Now some of you may be saying, now wait a minute, wait, wait, wait, wait, wait, wait. Skip, God is everywhere. And if God is everywhere, can't I meet with God anywhere?
Answer, of course you can. But did you know that there is a special place, a special building where God uniquely meets with his people? Today here in Connect with Skip Weekend Edition, Skip Heitzig continues our series, Church Who Needs It, reminding us that fellowship is an important part of a believer's life. You know, a pastor once said of his parish that they eat to meet and they meet to eat.
And for some churches that may be the definition of fellowship, but what is the biblical definition of fellowship and what role should it play in the growth of a Christian? Skip will explore these questions in today's teaching. But before we get started today, here's what we have for you this month in the Connect with Skip Resource Center. Listen to what Sean McDowell said about the book Tactics. This is the book I've been waiting for.
I enthusiastically recommend Tactics. Here's Skip Heitzig to comment on how Jesus spoke out for truth. We might think that Jesus never raised his voice, that he would never call anybody out. However, there was a side of Jesus that was contentious. The Jesus that took tables in the temple and overturned them and took out a whip and drove people out of the temple.

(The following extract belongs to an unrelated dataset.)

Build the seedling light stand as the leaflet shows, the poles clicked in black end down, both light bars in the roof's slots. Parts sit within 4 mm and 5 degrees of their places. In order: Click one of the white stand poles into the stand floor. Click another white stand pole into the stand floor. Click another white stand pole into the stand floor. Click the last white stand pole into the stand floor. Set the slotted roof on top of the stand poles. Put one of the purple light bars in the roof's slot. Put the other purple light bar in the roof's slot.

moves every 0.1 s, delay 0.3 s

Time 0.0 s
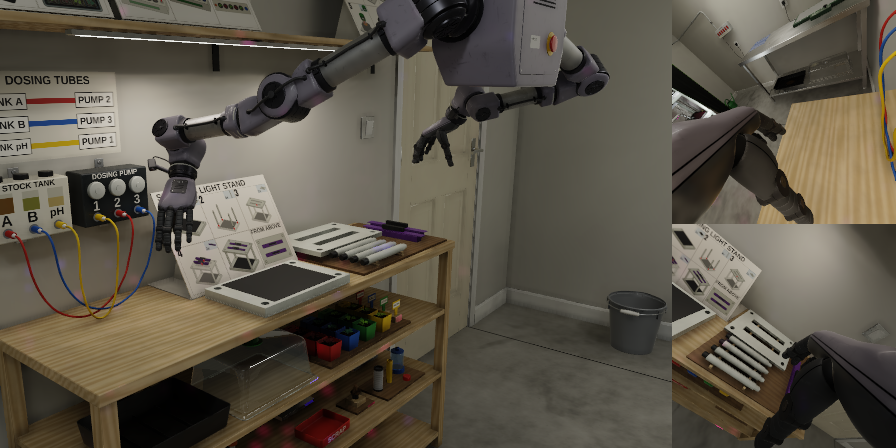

Yeah, that Jesus. Get equipped to defend the gospel and guard against false teachings with Fight for the House, a six-message series through the book of Jude with Skip Heitzig. This teaching series on CD is our thanks when you give to keep this Bible teaching ministry on the air. And when you give $35 or more today, we'll also send you a book by Gregory Kochel called Tactics. Your game plan for communicating the truth about Christianity with confidence and grace.
To give, visit connectwithskip.com or call 800-922-1888. Acts chapter 2 is where we're camping out again for this message, On Your Mark, Get Set, Grow, Part 2. So open your Bibles there and as we do, we'll join Skip Heitzig for the start of today's study. In a world that is becoming increasingly hostile, isolating, and alienating toward Christians, and I don't know if you've seen the news lately, but I see it in a palpable form where the demarcation between Christian and non-Christian is very marked and the hostility is going up. In such a world, Christian fellowship is the antidote. It's the antidote. And this is the reason I believe the church will never be outdated.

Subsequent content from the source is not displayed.